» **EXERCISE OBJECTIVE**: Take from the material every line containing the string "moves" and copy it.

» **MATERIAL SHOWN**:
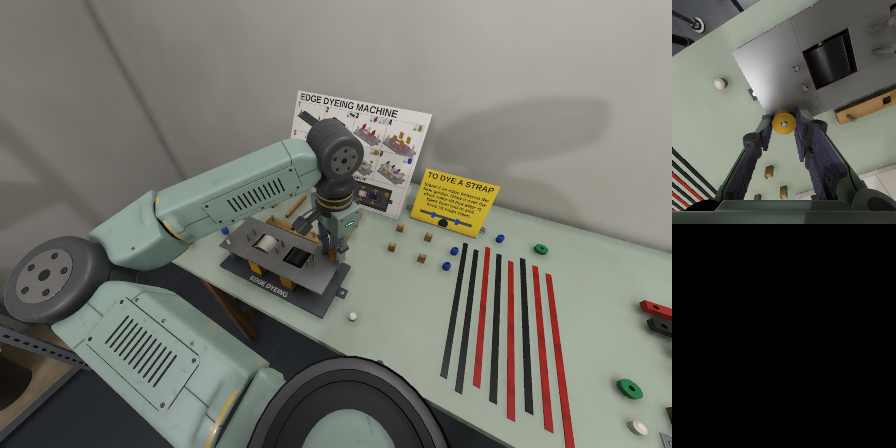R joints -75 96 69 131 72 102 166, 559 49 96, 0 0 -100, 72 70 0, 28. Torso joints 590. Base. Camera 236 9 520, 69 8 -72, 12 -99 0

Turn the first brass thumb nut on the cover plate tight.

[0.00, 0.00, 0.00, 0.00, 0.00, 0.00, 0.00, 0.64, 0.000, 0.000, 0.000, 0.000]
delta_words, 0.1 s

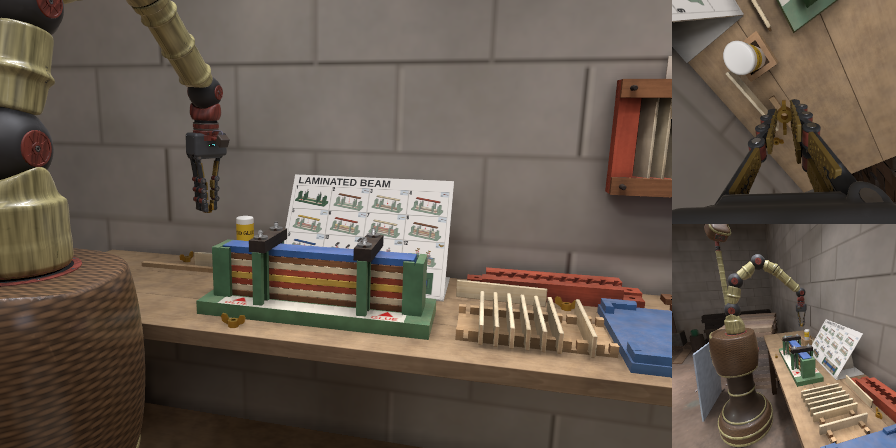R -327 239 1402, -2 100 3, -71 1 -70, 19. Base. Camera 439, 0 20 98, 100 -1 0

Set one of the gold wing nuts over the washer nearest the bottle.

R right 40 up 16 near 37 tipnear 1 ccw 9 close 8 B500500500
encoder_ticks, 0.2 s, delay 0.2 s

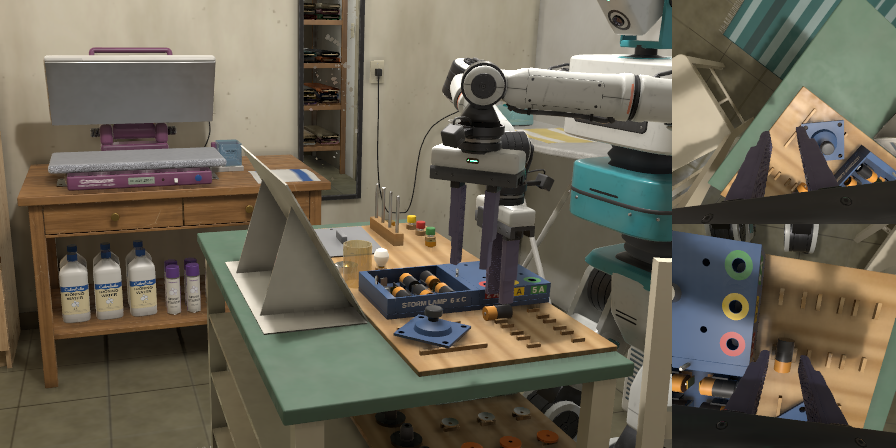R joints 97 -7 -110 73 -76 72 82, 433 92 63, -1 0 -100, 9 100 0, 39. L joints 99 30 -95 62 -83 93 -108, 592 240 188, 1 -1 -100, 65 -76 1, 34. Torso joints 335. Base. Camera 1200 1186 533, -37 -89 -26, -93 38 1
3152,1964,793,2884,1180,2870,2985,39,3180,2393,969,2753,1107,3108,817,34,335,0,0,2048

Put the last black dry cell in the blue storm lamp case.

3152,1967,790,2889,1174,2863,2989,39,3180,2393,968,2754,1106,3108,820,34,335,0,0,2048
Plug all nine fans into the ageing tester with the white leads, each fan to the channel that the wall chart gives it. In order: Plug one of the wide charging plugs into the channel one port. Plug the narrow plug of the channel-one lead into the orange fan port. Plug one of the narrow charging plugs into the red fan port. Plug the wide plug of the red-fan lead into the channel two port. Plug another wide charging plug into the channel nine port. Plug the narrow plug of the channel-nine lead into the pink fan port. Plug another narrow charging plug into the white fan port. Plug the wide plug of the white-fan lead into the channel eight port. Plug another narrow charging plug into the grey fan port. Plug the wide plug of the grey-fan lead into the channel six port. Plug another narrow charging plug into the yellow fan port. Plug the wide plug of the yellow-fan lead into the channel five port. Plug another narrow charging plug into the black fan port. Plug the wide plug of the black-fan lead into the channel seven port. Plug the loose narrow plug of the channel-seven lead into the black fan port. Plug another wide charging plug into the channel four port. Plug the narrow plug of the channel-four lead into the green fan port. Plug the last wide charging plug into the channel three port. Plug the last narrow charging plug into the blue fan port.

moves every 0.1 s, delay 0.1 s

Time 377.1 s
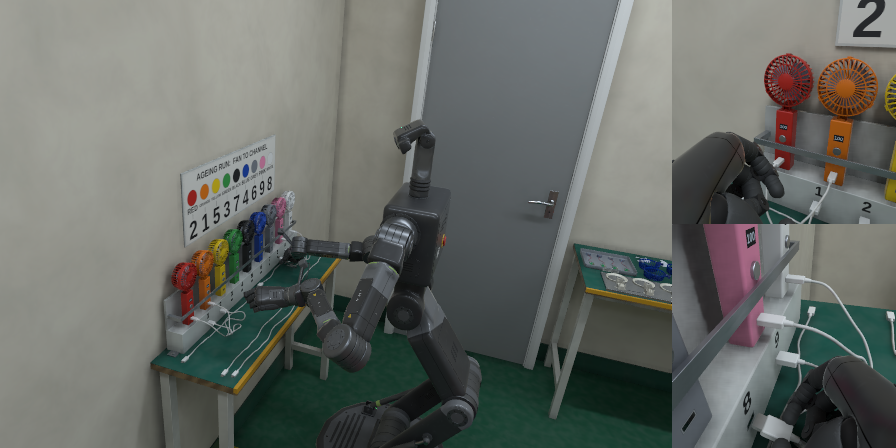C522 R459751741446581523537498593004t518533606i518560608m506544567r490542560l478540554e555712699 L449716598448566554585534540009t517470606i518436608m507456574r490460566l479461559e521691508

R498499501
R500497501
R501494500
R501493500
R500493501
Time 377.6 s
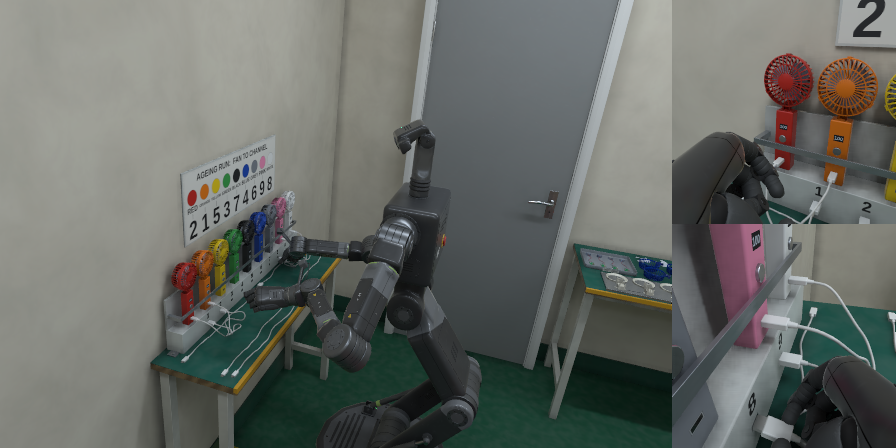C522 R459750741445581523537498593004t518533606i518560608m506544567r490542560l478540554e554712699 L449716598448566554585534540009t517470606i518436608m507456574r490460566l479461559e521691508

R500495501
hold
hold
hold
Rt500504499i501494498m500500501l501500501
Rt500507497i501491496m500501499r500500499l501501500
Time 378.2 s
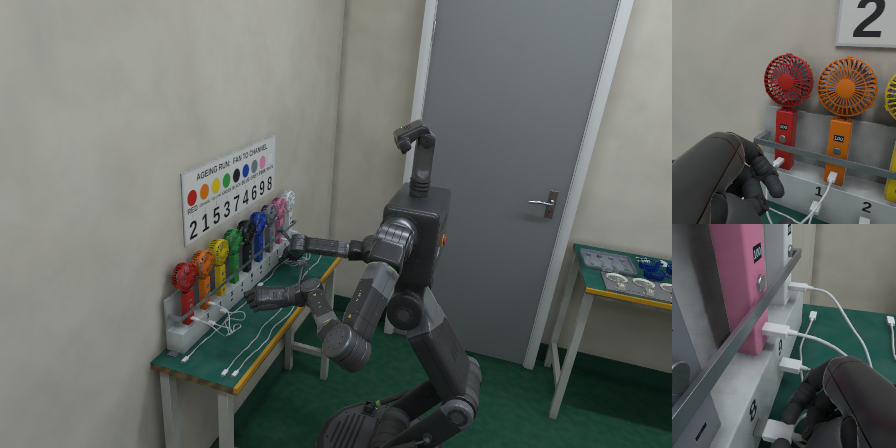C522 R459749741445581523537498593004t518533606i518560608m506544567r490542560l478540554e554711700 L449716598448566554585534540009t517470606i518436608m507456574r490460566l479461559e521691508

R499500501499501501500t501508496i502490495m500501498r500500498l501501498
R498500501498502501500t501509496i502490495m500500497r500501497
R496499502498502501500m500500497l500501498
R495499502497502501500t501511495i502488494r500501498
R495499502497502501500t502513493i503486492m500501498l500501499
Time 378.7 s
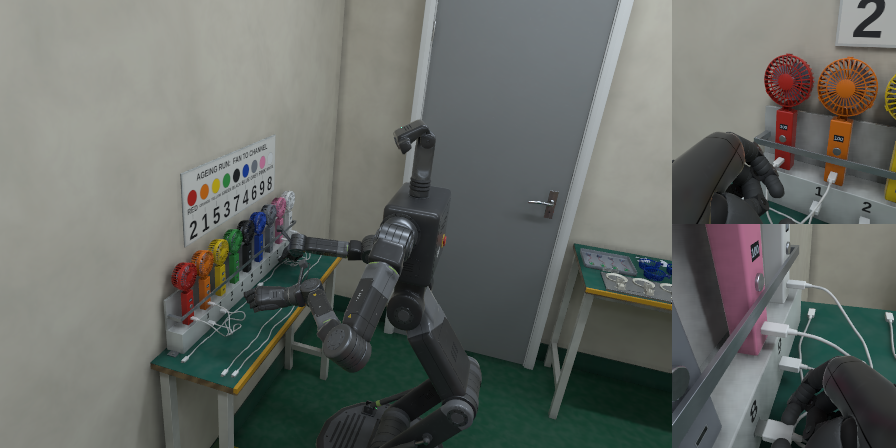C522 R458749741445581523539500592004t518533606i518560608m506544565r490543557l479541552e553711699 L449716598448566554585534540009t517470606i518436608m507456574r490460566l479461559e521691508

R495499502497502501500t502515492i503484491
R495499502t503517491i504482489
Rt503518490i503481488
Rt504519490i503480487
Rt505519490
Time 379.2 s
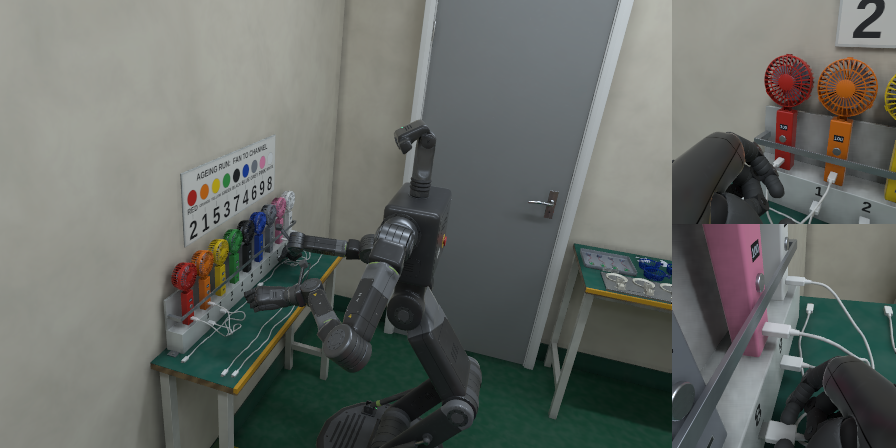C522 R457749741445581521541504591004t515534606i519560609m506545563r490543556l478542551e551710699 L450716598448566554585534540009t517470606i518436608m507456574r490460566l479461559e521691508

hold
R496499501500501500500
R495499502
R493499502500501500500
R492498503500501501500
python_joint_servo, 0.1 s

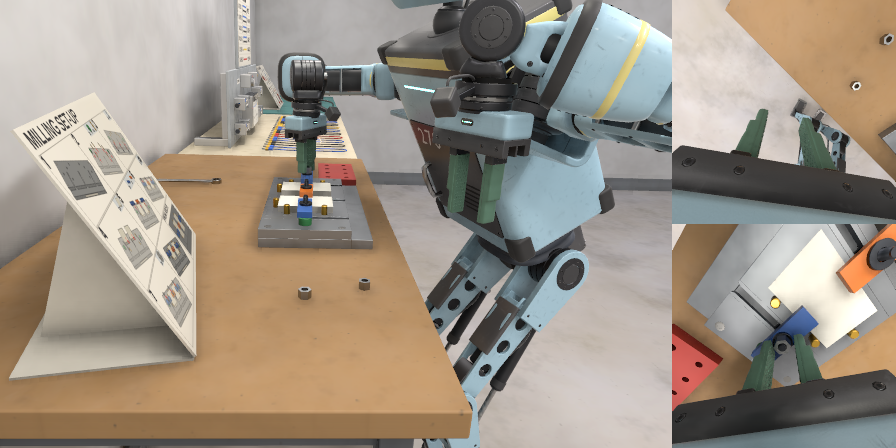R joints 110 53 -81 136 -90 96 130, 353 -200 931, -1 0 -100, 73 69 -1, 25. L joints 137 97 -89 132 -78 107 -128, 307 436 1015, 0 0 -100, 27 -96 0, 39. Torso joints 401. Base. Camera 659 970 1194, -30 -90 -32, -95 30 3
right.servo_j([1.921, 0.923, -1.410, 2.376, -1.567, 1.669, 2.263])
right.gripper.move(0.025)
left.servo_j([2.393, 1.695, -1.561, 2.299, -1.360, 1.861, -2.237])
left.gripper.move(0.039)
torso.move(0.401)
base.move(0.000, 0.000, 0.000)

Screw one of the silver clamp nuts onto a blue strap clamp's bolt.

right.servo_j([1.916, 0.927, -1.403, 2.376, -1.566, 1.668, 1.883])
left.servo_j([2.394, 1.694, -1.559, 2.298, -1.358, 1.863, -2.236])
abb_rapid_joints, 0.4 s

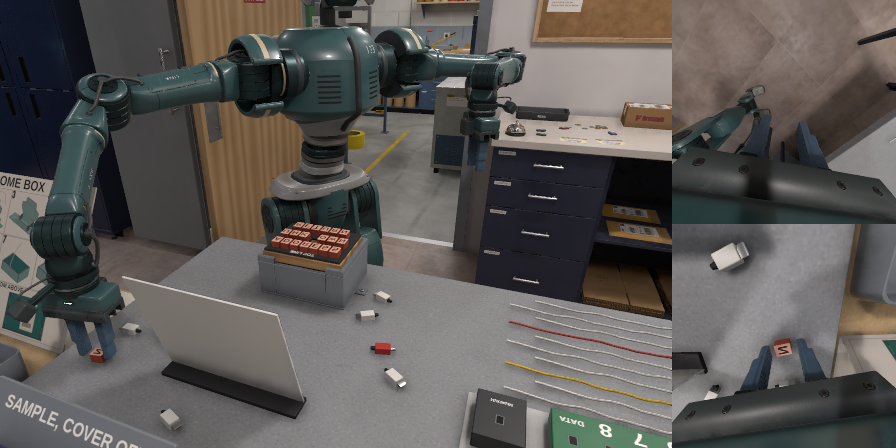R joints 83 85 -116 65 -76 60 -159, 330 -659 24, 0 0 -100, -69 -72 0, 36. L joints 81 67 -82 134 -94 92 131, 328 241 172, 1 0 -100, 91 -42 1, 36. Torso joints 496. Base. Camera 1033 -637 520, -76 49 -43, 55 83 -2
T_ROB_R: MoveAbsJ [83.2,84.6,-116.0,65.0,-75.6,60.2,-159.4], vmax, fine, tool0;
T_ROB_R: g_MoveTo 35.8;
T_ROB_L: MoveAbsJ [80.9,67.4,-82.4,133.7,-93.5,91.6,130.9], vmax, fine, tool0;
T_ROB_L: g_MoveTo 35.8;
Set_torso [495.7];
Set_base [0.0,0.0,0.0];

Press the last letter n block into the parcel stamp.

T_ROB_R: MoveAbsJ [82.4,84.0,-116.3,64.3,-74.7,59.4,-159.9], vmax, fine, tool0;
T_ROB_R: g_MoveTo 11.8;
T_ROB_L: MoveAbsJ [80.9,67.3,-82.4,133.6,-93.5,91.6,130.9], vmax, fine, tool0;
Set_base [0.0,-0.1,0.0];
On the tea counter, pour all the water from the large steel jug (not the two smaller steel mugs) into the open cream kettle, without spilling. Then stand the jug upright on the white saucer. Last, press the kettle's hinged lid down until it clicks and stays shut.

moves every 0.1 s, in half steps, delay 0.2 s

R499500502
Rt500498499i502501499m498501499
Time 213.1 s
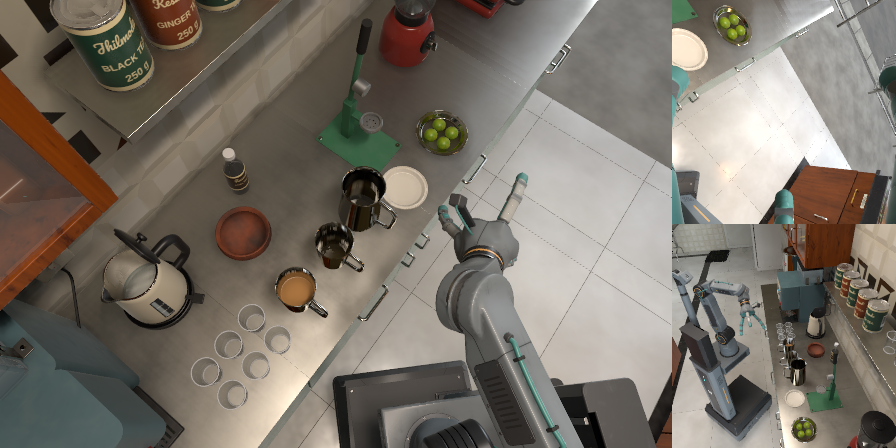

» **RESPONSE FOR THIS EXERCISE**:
moves every 0.1 s, delay 0.1 s
moves every 0.1 s, in half steps, delay 0.2 s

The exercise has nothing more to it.